Yair Lapid at Cabinet Meeting, looking official 370.
(photo credit: Marc Israel Sellem/The Jerusalem Post)
Israel's economic output jumped an unexpected annualized 5.1 percent in the second quarter of 2013, pulling the annualized growth for the first half of the year up to 3.4%, according to data the Central Bureau of Statistics released Sunday.
The major contributors the growth were a healthy level of private consumption, which rose 6.7% in the second quarter, and government spending, which rose 8.3%. Gross Fixed Capital Formation, a measure of investment, dropped 6.3%.
Some economists have pegged an unlikely cause for the sudden spurt in growth and consumer spending: the Value Added Tax. Aware that the tax was set to rise by one percentage point in June, consumers ran out to buy products before the tax hit. Indeed, in the first half of 2013, spending on durable goods such as furniture, home appliances, and cars soared 10.2%, whereas in the previous six months, it had dropped 6.6%.
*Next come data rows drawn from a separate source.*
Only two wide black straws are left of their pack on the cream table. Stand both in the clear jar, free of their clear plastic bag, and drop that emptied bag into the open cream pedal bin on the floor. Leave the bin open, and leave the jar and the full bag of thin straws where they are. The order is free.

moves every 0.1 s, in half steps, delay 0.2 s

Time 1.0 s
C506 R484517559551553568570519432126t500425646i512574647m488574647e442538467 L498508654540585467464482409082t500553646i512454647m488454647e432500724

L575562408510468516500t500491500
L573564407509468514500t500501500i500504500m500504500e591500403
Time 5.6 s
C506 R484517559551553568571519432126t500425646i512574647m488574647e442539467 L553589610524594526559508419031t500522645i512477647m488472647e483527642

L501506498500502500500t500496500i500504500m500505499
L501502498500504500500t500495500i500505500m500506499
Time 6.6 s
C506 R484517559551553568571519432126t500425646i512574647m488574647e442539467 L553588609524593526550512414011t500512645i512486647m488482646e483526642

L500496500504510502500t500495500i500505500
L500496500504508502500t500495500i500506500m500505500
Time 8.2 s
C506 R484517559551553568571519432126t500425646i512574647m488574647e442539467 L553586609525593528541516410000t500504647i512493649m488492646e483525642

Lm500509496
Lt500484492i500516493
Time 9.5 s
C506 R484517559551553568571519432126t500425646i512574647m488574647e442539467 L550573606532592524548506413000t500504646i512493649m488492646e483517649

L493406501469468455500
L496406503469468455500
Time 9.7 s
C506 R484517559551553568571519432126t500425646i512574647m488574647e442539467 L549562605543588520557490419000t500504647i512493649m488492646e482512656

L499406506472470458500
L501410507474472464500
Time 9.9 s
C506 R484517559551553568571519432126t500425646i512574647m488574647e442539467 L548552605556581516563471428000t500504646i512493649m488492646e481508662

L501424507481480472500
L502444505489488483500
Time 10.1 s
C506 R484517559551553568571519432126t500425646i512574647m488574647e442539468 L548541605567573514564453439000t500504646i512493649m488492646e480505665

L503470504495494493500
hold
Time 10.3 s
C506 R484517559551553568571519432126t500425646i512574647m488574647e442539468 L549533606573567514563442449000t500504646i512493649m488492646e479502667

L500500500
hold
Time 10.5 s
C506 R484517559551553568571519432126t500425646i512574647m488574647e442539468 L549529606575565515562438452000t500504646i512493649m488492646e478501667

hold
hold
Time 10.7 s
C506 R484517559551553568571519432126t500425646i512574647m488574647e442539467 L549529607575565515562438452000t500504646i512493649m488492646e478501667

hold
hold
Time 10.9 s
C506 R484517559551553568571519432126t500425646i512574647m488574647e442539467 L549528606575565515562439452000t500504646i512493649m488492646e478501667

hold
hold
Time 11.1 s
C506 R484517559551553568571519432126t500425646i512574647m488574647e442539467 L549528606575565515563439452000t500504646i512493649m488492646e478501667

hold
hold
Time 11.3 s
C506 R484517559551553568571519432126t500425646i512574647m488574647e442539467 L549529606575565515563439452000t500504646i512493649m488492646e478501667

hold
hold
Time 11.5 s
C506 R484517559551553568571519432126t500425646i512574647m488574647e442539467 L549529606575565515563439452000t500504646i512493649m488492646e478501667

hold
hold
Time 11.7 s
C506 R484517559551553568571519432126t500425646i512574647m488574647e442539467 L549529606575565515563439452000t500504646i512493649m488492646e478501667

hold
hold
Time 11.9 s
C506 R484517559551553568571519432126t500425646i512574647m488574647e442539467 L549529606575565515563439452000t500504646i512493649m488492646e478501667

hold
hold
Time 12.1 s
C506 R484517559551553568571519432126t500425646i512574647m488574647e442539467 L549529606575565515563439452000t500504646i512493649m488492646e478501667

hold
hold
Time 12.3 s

Finance Minister Yair Lapid will particularly welcome the news; higher growth will help him hit the 4.65% of GDP deficit target for the year, and give him more wiggle room to make adjustments as necessary. For example, over the weekend he announced extended tax benefits for employees working second and third shifts, the kind of adjustments that require extra budgetary flexibility.